Today, July 4, Americans celebrate independence from Great Britain, independence that was proclaimed by the Declaration of Independence. This is an important thing to commemorate, and July 4 is a good day to do it – even though many of the things that are celebrated did not occur on that date. Over the years JAR has published a number of articles about the Declaration and the important dates associated with it. Follow the links in the paragraphs below to become an expert on the subject, but don’t spoil July 4 for others by telling them that they’re wrong about things. Enjoy the day, because it is a day set aside for celebration.
The American Revolution began long before 1776 – in fact, the revolution began before the Revolutionary War broke out; colonists rebelled in 1774 (after a chain of events that began in previous years), which brought about a war that began in 1775.
The Declaration was not written on July 4, nor was it ratified by the Continental Congress on July 4. It was a contentious act.
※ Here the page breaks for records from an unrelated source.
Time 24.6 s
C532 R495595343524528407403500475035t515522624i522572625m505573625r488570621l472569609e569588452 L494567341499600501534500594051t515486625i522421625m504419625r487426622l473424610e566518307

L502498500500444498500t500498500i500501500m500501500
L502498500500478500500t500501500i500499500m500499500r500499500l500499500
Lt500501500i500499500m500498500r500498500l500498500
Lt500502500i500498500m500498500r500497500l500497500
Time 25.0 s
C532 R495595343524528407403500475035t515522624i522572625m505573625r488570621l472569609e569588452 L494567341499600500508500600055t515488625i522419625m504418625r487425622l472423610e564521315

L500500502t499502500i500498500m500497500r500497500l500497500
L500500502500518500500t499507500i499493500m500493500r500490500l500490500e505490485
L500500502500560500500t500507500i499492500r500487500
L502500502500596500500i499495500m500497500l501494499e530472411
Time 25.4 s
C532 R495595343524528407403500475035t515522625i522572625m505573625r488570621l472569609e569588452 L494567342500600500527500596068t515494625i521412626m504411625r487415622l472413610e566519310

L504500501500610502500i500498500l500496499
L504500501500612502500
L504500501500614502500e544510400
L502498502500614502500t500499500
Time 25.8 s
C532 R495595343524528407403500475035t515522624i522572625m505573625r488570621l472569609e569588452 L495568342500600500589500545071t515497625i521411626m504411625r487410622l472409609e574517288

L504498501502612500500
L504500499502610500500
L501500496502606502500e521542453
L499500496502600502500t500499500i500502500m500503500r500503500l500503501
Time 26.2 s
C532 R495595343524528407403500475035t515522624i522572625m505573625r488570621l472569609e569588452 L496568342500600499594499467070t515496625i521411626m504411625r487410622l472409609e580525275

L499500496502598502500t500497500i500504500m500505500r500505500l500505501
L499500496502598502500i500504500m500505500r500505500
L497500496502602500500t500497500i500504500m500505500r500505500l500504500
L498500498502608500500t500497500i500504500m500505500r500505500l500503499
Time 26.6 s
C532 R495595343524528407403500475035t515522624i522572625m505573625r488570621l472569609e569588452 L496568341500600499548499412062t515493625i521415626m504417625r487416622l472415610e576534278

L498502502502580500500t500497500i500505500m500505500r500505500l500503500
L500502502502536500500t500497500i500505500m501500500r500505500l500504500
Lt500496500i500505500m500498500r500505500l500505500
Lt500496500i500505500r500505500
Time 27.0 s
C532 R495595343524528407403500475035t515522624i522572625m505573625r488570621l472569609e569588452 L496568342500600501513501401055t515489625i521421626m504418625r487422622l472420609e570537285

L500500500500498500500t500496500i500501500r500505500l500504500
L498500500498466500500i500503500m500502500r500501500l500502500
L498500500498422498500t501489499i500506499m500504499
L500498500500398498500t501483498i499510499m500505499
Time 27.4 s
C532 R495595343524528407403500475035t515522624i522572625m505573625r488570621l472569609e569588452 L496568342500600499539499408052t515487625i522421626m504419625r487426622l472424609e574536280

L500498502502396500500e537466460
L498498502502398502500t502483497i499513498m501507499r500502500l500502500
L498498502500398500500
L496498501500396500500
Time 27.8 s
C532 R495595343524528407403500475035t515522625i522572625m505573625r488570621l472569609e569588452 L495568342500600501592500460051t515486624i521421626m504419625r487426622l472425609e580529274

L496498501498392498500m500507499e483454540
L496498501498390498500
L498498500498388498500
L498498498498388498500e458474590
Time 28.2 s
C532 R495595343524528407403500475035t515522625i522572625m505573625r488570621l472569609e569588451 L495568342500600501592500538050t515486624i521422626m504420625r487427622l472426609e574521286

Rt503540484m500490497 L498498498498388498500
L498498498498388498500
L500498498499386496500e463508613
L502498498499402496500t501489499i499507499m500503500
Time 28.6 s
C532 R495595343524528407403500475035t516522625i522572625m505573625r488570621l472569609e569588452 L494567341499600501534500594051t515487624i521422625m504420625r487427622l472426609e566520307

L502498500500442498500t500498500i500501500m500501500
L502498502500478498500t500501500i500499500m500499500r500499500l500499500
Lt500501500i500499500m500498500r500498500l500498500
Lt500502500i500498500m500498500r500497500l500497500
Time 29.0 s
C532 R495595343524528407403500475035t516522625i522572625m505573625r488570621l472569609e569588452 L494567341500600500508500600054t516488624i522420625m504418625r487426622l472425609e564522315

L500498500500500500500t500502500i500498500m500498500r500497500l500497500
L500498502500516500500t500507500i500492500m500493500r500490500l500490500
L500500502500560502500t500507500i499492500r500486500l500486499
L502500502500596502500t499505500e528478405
There was much debate among colonial governments about whether, and when, to declare independence. The Declaration was based on the writings of Thomas Jefferson, who had years before written may of the ideas expressed in it. Although the final document was written largely by Jefferson, it embodied ideas that had taken hold widely in the American colonies. Besides describing the fundamental reasoning behind separation from British rule, it listed twenty-seven specific examples of colonies being denied rights guaranteed to British citizens.
A copy of the Declaration was read in public for the first time in Philadelphia two days after it was adopted by Congress. After that, it took some time to collect the signatures of delegates from each of the colonies on the official copy that most Americans are familiar with. Learn more about that in our article about signing stories. It also took time for the news to spread in America and abroad.
Asserting independence from a government headed by a king meant appealing to a higher power than the king. In the minds of the era, there was only one higher power, the god of nature. The whole point, though, was to get away from government by divine right, so it was essential to exclude appeals to higher powers in Constitution adopted in 1787. After all, a government of the people, by the people and for the people could not be subject to the beliefs of only a portion of those people.